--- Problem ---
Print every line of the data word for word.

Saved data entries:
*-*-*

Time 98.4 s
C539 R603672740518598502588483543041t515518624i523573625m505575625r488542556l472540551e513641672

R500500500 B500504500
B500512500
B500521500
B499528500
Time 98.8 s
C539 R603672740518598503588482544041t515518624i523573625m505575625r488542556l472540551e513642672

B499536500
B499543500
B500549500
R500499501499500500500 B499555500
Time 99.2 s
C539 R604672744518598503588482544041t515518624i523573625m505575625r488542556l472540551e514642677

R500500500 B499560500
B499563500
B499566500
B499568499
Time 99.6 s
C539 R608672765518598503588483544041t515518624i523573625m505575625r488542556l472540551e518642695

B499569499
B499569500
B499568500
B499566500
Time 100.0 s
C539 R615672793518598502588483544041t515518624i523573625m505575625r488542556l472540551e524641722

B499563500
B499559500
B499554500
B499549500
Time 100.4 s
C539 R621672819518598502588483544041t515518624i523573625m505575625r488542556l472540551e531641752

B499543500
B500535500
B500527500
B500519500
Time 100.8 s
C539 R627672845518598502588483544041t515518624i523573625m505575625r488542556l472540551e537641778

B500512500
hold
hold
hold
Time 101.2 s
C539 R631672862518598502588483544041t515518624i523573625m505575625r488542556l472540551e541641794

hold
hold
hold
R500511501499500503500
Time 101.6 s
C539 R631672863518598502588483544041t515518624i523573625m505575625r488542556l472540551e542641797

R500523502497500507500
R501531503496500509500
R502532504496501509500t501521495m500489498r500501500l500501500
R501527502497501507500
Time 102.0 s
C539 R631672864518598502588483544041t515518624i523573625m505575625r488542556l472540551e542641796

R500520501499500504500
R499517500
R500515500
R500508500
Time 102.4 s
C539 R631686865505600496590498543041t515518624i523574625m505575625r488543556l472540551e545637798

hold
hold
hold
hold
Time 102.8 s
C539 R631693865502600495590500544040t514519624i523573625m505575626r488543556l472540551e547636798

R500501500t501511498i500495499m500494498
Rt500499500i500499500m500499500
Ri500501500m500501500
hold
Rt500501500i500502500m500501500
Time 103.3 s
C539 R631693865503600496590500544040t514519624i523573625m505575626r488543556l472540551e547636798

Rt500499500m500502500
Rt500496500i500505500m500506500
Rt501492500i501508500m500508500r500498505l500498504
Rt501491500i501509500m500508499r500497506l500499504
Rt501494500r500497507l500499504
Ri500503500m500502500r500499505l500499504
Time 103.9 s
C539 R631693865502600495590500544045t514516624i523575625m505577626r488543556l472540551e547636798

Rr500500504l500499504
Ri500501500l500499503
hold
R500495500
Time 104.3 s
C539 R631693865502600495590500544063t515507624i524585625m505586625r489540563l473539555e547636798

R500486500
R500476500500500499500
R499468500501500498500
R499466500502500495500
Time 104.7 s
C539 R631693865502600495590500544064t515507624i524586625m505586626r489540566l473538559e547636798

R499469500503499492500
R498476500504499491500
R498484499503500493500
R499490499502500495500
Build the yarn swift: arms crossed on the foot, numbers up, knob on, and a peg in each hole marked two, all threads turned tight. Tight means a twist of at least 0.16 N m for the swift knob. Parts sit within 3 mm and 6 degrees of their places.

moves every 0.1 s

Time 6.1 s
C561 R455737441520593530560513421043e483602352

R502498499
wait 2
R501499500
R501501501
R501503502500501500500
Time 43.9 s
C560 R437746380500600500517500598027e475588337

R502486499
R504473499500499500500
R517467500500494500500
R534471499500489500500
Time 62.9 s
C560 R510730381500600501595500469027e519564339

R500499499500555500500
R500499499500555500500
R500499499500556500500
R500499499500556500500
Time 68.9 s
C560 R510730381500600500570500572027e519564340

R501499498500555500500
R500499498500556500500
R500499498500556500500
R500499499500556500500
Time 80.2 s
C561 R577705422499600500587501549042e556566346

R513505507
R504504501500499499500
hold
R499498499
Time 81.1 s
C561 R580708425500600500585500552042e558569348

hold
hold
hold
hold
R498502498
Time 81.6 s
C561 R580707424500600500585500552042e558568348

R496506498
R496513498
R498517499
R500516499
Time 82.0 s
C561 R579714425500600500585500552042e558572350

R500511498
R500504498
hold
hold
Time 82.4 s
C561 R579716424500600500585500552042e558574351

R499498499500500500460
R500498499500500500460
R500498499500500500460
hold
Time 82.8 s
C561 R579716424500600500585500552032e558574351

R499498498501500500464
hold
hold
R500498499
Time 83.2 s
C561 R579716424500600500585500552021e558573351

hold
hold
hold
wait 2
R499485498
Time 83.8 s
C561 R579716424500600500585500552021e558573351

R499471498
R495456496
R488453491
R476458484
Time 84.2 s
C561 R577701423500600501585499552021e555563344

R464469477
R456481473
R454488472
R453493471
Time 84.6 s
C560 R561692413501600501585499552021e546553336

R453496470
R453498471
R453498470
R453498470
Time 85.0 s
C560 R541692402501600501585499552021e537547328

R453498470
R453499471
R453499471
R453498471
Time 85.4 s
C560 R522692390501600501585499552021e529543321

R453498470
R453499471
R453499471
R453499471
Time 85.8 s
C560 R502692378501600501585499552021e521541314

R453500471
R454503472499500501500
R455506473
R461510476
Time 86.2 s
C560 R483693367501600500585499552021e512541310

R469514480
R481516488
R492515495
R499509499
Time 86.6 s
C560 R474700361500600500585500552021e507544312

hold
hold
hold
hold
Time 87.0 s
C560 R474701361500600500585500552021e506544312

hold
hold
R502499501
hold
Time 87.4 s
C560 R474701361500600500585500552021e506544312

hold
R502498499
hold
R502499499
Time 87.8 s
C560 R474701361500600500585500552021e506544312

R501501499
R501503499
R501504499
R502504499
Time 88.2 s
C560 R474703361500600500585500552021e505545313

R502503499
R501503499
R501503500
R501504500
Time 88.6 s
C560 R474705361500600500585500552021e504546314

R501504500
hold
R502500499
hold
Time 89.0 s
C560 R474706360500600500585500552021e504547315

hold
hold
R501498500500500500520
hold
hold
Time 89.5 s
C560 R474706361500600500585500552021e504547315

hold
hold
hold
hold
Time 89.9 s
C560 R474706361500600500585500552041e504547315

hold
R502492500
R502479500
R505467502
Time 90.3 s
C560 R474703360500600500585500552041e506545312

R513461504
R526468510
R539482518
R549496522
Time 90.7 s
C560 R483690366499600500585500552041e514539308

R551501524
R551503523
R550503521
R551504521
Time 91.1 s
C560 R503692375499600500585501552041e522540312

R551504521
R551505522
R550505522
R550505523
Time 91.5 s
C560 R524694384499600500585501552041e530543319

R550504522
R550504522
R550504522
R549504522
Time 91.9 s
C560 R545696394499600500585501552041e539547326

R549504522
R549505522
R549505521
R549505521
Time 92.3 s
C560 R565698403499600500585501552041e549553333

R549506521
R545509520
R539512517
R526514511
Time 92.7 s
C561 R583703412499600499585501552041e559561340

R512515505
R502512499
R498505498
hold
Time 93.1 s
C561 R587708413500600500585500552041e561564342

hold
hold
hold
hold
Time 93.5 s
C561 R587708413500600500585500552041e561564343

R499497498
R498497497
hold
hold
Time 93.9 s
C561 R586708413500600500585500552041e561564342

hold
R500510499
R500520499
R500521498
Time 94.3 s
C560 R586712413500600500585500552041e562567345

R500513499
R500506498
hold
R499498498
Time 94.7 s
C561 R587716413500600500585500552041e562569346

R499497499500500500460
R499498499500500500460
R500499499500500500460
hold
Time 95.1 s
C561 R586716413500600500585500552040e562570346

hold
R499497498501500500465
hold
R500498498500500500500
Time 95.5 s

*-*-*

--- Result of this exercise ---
Time 98.4 s
C539 R603672740518598502588483543041t515518624i523573625m505575625r488542556l472540551e513641672

R500500500 B500504500
B500512500
B500521500
B499528500
Time 98.8 s
C539 R603672740518598503588482544041t515518624i523573625m505575625r488542556l472540551e513642672

B499536500
B499543500
B500549500
R500499501499500500500 B499555500
Time 99.2 s
C539 R604672744518598503588482544041t515518624i523573625m505575625r488542556l472540551e514642677

R500500500 B499560500
B499563500
B499566500
B499568499
Time 99.6 s
C539 R608672765518598503588483544041t515518624i523573625m505575625r488542556l472540551e518642695

B499569499
B499569500
B499568500
B499566500
Time 100.0 s
C539 R615672793518598502588483544041t515518624i523573625m505575625r488542556l472540551e524641722

B499563500
B499559500
B499554500
B499549500
Time 100.4 s
C539 R621672819518598502588483544041t515518624i523573625m505575625r488542556l472540551e531641752

B499543500
B500535500
B500527500
B500519500
Time 100.8 s
C539 R627672845518598502588483544041t515518624i523573625m505575625r488542556l472540551e537641778

B500512500
hold
hold
hold
Time 101.2 s
C539 R631672862518598502588483544041t515518624i523573625m505575625r488542556l472540551e541641794

hold
hold
hold
R500511501499500503500
Time 101.6 s
C539 R631672863518598502588483544041t515518624i523573625m505575625r488542556l472540551e542641797

R500523502497500507500
R501531503496500509500
R502532504496501509500t501521495m500489498r500501500l500501500
R501527502497501507500
Time 102.0 s
C539 R631672864518598502588483544041t515518624i523573625m505575625r488542556l472540551e542641796

R500520501499500504500
R499517500
R500515500
R500508500
Time 102.4 s
C539 R631686865505600496590498543041t515518624i523574625m505575625r488543556l472540551e545637798

hold
hold
hold
hold
Time 102.8 s
C539 R631693865502600495590500544040t514519624i523573625m505575626r488543556l472540551e547636798

R500501500t501511498i500495499m500494498
Rt500499500i500499500m500499500
Ri500501500m500501500
hold
Rt500501500i500502500m500501500
Time 103.3 s
C539 R631693865503600496590500544040t514519624i523573625m505575626r488543556l472540551e547636798

Rt500499500m500502500
Rt500496500i500505500m500506500
Rt501492500i501508500m500508500r500498505l500498504
Rt501491500i501509500m500508499r500497506l500499504
Rt501494500r500497507l500499504
Ri500503500m500502500r500499505l500499504
Time 103.9 s
C539 R631693865502600495590500544045t514516624i523575625m505577626r488543556l472540551e547636798

Rr500500504l500499504
Ri500501500l500499503
hold
R500495500
Time 104.3 s
C539 R631693865502600495590500544063t515507624i524585625m505586625r489540563l473539555e547636798

R500486500
R500476500500500499500
R499468500501500498500
R499466500502500495500
Time 104.7 s
C539 R631693865502600495590500544064t515507624i524586625m505586626r489540566l473538559e547636798

R499469500503499492500
R498476500504499491500
R498484499503500493500
R499490499502500495500
Build the yarn swift: arms crossed on the foot, numbers up, knob on, and a peg in each hole marked two, all threads turned tight. Tight means a twist of at least 0.16 N m for the swift knob. Parts sit within 3 mm and 6 degrees of their places.

moves every 0.1 s

Time 6.1 s
C561 R455737441520593530560513421043e483602352

R502498499
wait 2
R501499500
R501501501
R501503502500501500500
Time 43.9 s
C560 R437746380500600500517500598027e475588337

R502486499
R504473499500499500500
R517467500500494500500
R534471499500489500500
Time 62.9 s
C560 R510730381500600501595500469027e519564339

R500499499500555500500
R500499499500555500500
R500499499500556500500
R500499499500556500500
Time 68.9 s
C560 R510730381500600500570500572027e519564340

R501499498500555500500
R500499498500556500500
R500499498500556500500
R500499499500556500500
Time 80.2 s
C561 R577705422499600500587501549042e556566346

R513505507
R504504501500499499500
hold
R499498499
Time 81.1 s
C561 R580708425500600500585500552042e558569348

hold
hold
hold
hold
R498502498
Time 81.6 s
C561 R580707424500600500585500552042e558568348

R496506498
R496513498
R498517499
R500516499
Time 82.0 s
C561 R579714425500600500585500552042e558572350

R500511498
R500504498
hold
hold
Time 82.4 s
C561 R579716424500600500585500552042e558574351

R499498499500500500460
R500498499500500500460
R500498499500500500460
hold
Time 82.8 s
C561 R579716424500600500585500552032e558574351

R499498498501500500464
hold
hold
R500498499
Time 83.2 s
C561 R579716424500600500585500552021e558573351

hold
hold
hold
wait 2
R499485498
Time 83.8 s
C561 R579716424500600500585500552021e558573351

R499471498
R495456496
R488453491
R476458484
Time 84.2 s
C561 R577701423500600501585499552021e555563344

R464469477
R456481473
R454488472
R453493471
Time 84.6 s
C560 R561692413501600501585499552021e546553336

R453496470
R453498471
R453498470
R453498470
Time 85.0 s
C560 R541692402501600501585499552021e537547328

R453498470
R453499471
R453499471
R453498471
Time 85.4 s
C560 R522692390501600501585499552021e529543321

R453498470
R453499471
R453499471
R453499471
Time 85.8 s
C560 R502692378501600501585499552021e521541314

R453500471
R454503472499500501500
R455506473
R461510476
Time 86.2 s
C560 R483693367501600500585499552021e512541310

R469514480
R481516488
R492515495
R499509499
Time 86.6 s
C560 R474700361500600500585500552021e507544312

hold
hold
hold
hold
Time 87.0 s
C560 R474701361500600500585500552021e506544312

hold
hold
R502499501
hold
Time 87.4 s
C560 R474701361500600500585500552021e506544312

hold
R502498499
hold
R502499499
Time 87.8 s
C560 R474701361500600500585500552021e506544312

R501501499
R501503499
R501504499
R502504499
Time 88.2 s
C560 R474703361500600500585500552021e505545313

R502503499
R501503499
R501503500
R501504500
Time 88.6 s
C560 R474705361500600500585500552021e504546314

R501504500
hold
R502500499
hold
Time 89.0 s
C560 R474706360500600500585500552021e504547315

hold
hold
R501498500500500500520
hold
hold
Time 89.5 s
C560 R474706361500600500585500552021e504547315

hold
hold
hold
hold
Time 89.9 s
C560 R474706361500600500585500552041e504547315

hold
R502492500
R502479500
R505467502
Time 90.3 s
C560 R474703360500600500585500552041e506545312

R513461504
R526468510
R539482518
R549496522
Time 90.7 s
C560 R483690366499600500585500552041e514539308

R551501524
R551503523
R550503521
R551504521
Time 91.1 s
C560 R503692375499600500585501552041e522540312

R551504521
R551505522
R550505522
R550505523
Time 91.5 s
C560 R524694384499600500585501552041e530543319

R550504522
R550504522
R550504522
R549504522
Time 91.9 s
C560 R545696394499600500585501552041e539547326

R549504522
R549505522
R549505521
R549505521
Time 92.3 s
C560 R565698403499600500585501552041e549553333

R549506521
R545509520
R539512517
R526514511
Time 92.7 s
C561 R583703412499600499585501552041e559561340

R512515505
R502512499
R498505498
hold
Time 93.1 s
C561 R587708413500600500585500552041e561564342

hold
hold
hold
hold
Time 93.5 s
C561 R587708413500600500585500552041e561564343

R499497498
R498497497
hold
hold
Time 93.9 s
C561 R586708413500600500585500552041e561564342

hold
R500510499
R500520499
R500521498
Time 94.3 s
C560 R586712413500600500585500552041e562567345

R500513499
R500506498
hold
R499498498
Time 94.7 s
C561 R587716413500600500585500552041e562569346

R499497499500500500460
R499498499500500500460
R500499499500500500460
hold
Time 95.1 s
C561 R586716413500600500585500552040e562570346

hold
R499497498501500500465
hold
R500498498500500500500
Time 95.5 s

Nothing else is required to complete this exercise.